WASHINGTON, Nov 17 (AFP) - The HIV infection rate among African-Americans has fallen by five percent a year since 2001, but the group still has a sharply higher rate than whites, US federal data published Thursday showed.
In 2004, the HIV virus that causes AIDS statistically infected 76.3 of 100,000 blacks, compared with 88.7 in 2001, the Centers for Disease Control and Prevention said, citing reports by 33 state and local health departments.
"The findings indicate that the rate of HIV diagnoses in these states decreased among non-Hispanic blacks from 2001 to 2004; however, the rate of HIV diagnosis among blacks remained disproportionately high," the CDC said in a statement.
In 2004 the number of blacks testing HIV positive was 8.4 times higher than whites, at 76.3 per 100,000 compared with 9.0.
For the entire US population during the 2001-2004 period, blacks accounted for 50 percent of HIV/AIDS diagnoses, at 80,187 in a total of 157,252 new cases.
The overall annual rate of HIV/AIDS diagnoses remained relatively stable, at 20.7 per 100,000 last year compared with 22.8 in 2001, the federal health agency said.

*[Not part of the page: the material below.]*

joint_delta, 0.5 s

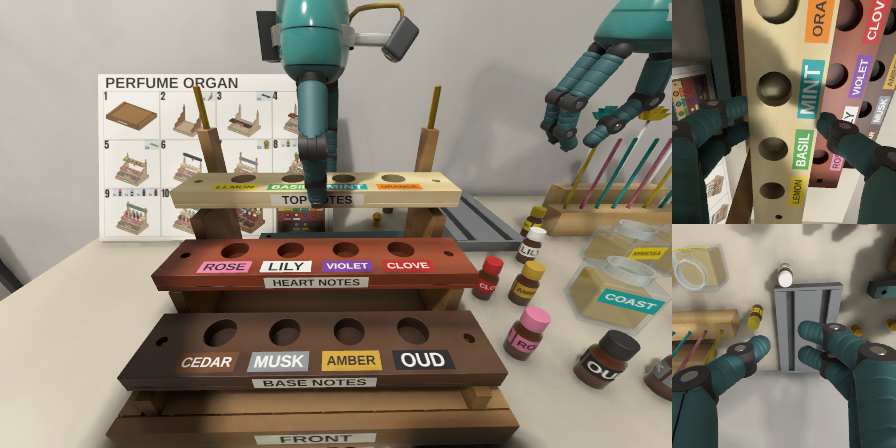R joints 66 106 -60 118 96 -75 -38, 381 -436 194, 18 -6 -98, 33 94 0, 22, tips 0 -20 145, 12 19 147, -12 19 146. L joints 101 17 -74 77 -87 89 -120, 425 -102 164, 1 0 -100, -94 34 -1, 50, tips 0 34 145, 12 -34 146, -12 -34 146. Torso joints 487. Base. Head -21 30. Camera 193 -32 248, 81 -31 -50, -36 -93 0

The CDC cautioned that the 33 states, whose data includes the names of the infected, are estimated to represent 63 percent of all AIDS cases in the United States during 2001-2004.
The experts said it was unable to determine whether the diagnoses reported represented a new infection or the discovery of an infection of some duration.
The infection rate decline among blacks was mainly linked to a 9.1 drop among injection-drug users, it said.